6. Problemas relativos al ambiente y a la ecología
La bioética tiene mucho que decir frente a los temas relativos al ambiente y a la ecología. El desarrollo tecnológico moderno ha generado nuevos problemas debidos a diversos factores, como el abuso de recursos naturales de por sí limitados, la alteración de equilibrios climáticos, la contaminación atmosférica, la generación de deshechos de difícil eliminación o de alta toxicidad, la desaparición de especies vivientes (plantas o animales), y un largo etcétera.
Además, nuevas tecnologías permiten intervenir sobre los seres vivos, hasta el punto de modificar el genoma de animales y plantas. Es cierto que los cruces genéticos y la invención de especies ya se ha dado en el pasado, pero las posibilidades actuales son enormes, y exigen por lo mismo un mayor sentido de responsabilidad. Ello no significa generar miedos irracionales o situaciones de pánico ante conquistas que resultarían benéficas para el hombre y para el mismo ambiente (especialmente en algunos países pobres, que pueden ser ayudados, por ejemplo, a través de semillas genéticamente modificadas y adaptadas a su situación), ni tampoco crear el extremo opuesto, que lleva a considerar que todo lo técnicamente posible es de por sí lícito, sin sopesar con prudencia las repercusiones a corto y a largo plazo que la aplicación de una nueva biotecnología produzca en los complejos equilibrios de la vida terrestre.
La preocupación por el ambiente y la ecología nace de una exigencia ética fundamental: el planeta Tierra es el habitáculo donde transcurrimos la etapa temporal de nuestra existencia humana. El hombre no es un dueño despótico de la creación, sino el administrador y custodio de un patrimonio de vida que viene del mismo Dios y que nos permite gozar de salud, de alimentos, y de la compañía de tantas bellezas entre los animales y las plantas que viven a nuestro lado.
Ciertamente, la preocupación ecológica no puede llevar a un menoscabo de las obligaciones fundamentales que tenemos hacia el ser humano. Sería absurdo, pero no es difícil que ocurra, que se organicen movilizaciones populares en favor de los bosques mientras se guarda un silencio cómplice ante la existencia de clínicas donde cada año son abortados cientos (a veces miles) de seres humanos. Como también sería absurdo invertir millones de dólares o de euros para limpiar un río mientras en las orillas del mismo mueren cada año cientos (o miles) de personas por carecer de las medicinas básicas para el tratamiento de la malaria.

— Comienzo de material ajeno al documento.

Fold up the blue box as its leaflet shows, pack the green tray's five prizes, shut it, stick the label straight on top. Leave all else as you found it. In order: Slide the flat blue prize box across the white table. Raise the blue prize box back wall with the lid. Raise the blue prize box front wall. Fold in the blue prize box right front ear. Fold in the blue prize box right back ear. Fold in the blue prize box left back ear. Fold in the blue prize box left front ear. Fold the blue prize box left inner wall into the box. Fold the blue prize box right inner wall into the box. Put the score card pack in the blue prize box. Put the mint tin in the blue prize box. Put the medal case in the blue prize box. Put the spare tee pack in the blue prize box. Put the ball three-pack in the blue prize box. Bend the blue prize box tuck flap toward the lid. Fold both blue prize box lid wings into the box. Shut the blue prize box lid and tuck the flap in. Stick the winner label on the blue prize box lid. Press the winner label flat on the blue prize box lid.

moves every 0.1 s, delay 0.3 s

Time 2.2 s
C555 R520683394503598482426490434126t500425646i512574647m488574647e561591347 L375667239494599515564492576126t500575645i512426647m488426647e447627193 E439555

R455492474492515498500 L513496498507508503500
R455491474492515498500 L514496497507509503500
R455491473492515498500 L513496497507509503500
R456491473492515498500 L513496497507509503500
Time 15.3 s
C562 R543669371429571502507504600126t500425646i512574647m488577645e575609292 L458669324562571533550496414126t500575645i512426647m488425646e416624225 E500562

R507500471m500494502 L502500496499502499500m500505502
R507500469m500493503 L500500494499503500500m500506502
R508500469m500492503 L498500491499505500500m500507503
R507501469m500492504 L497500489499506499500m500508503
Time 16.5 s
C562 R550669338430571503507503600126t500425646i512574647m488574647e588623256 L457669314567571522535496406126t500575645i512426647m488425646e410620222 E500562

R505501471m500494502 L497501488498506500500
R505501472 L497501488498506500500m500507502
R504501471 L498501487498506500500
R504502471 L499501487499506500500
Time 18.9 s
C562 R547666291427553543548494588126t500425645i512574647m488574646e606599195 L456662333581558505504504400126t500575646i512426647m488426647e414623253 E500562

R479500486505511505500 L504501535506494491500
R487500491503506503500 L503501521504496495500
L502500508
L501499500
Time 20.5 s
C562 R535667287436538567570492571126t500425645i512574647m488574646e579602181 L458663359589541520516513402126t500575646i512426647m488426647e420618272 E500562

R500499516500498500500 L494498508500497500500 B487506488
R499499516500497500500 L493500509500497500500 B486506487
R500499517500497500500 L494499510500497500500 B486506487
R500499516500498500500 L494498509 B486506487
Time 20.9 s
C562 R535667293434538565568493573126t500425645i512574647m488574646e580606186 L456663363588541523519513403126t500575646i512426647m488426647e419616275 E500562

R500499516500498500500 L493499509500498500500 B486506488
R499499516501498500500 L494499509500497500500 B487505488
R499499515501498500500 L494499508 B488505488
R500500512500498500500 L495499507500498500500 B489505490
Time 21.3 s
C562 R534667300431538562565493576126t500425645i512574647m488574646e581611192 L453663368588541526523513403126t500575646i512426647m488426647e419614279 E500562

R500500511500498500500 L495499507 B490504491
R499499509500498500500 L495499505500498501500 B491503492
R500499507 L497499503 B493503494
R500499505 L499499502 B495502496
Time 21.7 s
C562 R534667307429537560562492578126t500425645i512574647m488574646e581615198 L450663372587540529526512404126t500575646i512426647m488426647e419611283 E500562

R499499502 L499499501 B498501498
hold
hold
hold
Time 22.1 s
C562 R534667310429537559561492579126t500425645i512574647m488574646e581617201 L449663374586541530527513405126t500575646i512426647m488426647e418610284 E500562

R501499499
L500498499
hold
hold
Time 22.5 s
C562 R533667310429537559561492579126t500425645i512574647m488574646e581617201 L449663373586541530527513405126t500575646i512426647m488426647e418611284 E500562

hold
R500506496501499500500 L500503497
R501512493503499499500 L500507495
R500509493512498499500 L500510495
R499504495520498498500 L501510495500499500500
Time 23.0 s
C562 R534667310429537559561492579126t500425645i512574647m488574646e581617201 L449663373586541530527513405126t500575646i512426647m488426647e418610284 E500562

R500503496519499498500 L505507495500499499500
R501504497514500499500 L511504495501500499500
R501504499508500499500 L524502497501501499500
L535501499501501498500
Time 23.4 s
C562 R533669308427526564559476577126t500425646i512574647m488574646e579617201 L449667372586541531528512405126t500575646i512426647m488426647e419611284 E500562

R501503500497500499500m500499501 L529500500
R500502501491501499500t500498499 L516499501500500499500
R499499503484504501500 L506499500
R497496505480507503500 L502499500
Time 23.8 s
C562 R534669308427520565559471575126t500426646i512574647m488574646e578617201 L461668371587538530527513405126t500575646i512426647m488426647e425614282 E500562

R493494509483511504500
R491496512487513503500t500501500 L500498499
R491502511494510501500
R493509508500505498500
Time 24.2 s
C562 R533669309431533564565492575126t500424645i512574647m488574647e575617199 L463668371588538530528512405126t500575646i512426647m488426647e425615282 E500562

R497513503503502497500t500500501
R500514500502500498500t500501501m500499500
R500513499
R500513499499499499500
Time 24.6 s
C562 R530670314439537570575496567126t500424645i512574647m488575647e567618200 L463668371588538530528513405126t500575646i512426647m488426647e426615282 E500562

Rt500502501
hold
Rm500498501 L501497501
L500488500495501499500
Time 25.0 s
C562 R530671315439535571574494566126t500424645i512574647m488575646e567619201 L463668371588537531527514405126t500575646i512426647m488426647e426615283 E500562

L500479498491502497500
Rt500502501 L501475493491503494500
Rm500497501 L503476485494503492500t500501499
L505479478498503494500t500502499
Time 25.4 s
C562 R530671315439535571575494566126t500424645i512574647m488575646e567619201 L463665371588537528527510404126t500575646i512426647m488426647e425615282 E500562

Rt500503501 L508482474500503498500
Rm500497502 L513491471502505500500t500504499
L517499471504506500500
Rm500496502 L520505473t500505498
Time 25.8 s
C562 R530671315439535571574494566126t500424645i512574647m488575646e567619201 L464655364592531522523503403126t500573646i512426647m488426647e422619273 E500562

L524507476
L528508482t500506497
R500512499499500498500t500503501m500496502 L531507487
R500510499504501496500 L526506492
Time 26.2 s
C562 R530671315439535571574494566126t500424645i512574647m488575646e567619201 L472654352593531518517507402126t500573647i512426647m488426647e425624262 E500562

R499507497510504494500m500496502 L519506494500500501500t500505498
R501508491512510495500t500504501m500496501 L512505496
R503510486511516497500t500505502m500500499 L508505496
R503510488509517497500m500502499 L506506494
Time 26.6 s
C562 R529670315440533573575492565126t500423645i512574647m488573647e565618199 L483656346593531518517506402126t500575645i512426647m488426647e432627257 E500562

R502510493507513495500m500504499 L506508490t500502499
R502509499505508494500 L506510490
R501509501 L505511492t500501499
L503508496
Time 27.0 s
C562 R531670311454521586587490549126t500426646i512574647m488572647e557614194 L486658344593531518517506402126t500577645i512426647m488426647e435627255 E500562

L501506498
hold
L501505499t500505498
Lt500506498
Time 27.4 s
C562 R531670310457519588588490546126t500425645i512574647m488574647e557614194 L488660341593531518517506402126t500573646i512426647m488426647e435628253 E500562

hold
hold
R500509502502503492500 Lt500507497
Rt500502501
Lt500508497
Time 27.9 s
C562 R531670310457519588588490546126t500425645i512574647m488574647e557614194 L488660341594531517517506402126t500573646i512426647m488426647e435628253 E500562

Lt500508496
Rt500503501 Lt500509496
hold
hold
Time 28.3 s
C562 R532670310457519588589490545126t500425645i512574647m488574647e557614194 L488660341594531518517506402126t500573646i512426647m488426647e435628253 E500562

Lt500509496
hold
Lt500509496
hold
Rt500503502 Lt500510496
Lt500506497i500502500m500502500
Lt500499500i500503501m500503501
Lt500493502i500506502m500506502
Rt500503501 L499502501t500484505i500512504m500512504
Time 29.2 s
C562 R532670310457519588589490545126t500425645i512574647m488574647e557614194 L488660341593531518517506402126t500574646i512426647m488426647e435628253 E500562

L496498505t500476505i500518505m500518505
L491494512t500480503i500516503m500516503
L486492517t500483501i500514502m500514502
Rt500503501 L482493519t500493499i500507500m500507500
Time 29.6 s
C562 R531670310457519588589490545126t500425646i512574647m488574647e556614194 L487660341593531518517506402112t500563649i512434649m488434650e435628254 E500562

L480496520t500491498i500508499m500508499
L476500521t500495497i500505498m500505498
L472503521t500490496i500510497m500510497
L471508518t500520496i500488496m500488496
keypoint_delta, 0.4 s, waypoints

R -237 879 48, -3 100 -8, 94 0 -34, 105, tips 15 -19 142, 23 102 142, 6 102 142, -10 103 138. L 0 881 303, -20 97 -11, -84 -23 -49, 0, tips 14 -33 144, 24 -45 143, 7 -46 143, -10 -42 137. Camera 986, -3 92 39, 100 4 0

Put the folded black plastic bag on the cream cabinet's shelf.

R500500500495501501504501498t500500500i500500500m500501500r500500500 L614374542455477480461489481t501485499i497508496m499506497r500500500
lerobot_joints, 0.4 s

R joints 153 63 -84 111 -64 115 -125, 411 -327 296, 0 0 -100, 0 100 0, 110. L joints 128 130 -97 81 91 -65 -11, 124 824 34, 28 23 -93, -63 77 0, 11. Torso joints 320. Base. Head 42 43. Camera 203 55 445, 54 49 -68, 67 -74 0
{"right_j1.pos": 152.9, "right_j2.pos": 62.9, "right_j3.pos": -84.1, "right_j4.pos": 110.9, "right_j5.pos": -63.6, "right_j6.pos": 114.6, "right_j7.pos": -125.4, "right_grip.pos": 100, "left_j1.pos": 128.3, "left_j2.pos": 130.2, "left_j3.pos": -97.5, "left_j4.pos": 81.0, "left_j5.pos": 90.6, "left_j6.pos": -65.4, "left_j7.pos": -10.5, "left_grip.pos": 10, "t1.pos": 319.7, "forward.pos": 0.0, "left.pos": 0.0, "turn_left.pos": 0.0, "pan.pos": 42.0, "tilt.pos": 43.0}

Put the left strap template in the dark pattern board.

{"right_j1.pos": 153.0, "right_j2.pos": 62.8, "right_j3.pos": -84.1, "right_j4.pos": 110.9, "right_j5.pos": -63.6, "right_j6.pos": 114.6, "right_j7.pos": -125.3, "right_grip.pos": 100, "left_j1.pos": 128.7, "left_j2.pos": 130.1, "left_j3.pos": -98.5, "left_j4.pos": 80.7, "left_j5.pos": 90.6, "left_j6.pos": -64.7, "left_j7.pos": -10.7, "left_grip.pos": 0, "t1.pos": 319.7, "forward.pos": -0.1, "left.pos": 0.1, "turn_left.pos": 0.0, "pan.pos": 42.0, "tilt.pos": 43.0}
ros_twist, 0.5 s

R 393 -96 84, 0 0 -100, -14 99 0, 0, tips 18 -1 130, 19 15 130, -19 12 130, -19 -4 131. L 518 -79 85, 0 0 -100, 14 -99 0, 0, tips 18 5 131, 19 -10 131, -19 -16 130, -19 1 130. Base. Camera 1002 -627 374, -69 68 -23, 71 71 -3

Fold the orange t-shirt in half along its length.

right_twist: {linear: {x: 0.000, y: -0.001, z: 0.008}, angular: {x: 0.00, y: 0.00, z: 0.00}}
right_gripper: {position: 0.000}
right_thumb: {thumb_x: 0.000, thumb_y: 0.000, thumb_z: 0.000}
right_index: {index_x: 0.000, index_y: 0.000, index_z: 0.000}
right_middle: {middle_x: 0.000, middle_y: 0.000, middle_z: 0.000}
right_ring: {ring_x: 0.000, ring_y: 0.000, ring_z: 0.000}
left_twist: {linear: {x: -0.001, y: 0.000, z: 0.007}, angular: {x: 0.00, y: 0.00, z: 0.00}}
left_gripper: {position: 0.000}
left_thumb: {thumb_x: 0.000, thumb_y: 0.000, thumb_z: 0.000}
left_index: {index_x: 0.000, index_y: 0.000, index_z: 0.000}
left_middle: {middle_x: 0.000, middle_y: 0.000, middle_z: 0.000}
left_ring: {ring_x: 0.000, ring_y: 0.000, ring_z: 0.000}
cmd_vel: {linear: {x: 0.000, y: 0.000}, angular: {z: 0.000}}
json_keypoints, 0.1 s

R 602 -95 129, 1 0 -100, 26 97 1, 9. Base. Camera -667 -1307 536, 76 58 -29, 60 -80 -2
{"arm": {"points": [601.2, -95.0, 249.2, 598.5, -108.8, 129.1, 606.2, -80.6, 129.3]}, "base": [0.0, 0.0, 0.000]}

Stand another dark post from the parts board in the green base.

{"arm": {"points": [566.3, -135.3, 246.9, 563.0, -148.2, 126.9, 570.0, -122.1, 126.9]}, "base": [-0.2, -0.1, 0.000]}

La bioética tiene, por lo tanto, que estudiar y proponer soluciones para tutelar el ambiente en el que vivimos. Sobre esto, el Papa Benedicto XVI indicaba lo siguiente:
“La conservación del medio ambiente, la promoción del desarrollo sostenible y la atención particular al cambio climático son cuestiones que preocupan mucho a toda la familia humana. Ninguna nación o sector comercial puede ignorar las implicaciones éticas presentes en todo desarrollo económico y social. La investigación científica demuestra cada vez con más claridad que el impacto de la actividad humana en cualquier lugar o región puede tener efectos sobre todo el mundo. Las consecuencias del descuido del medio ambiente no se limitan a la región inmediata o a un pueblo, porque dañan siempre la convivencia humana, y así traicionan la dignidad humana y violan los derechos de los ciudadanos, que desean vivir en un ambiente seguro” (Mensaje de Benedicto XVI a los participantes en el VII Simposio sobre “Religión, ciencia y medio ambiente”, 1 de septiembre de 2007).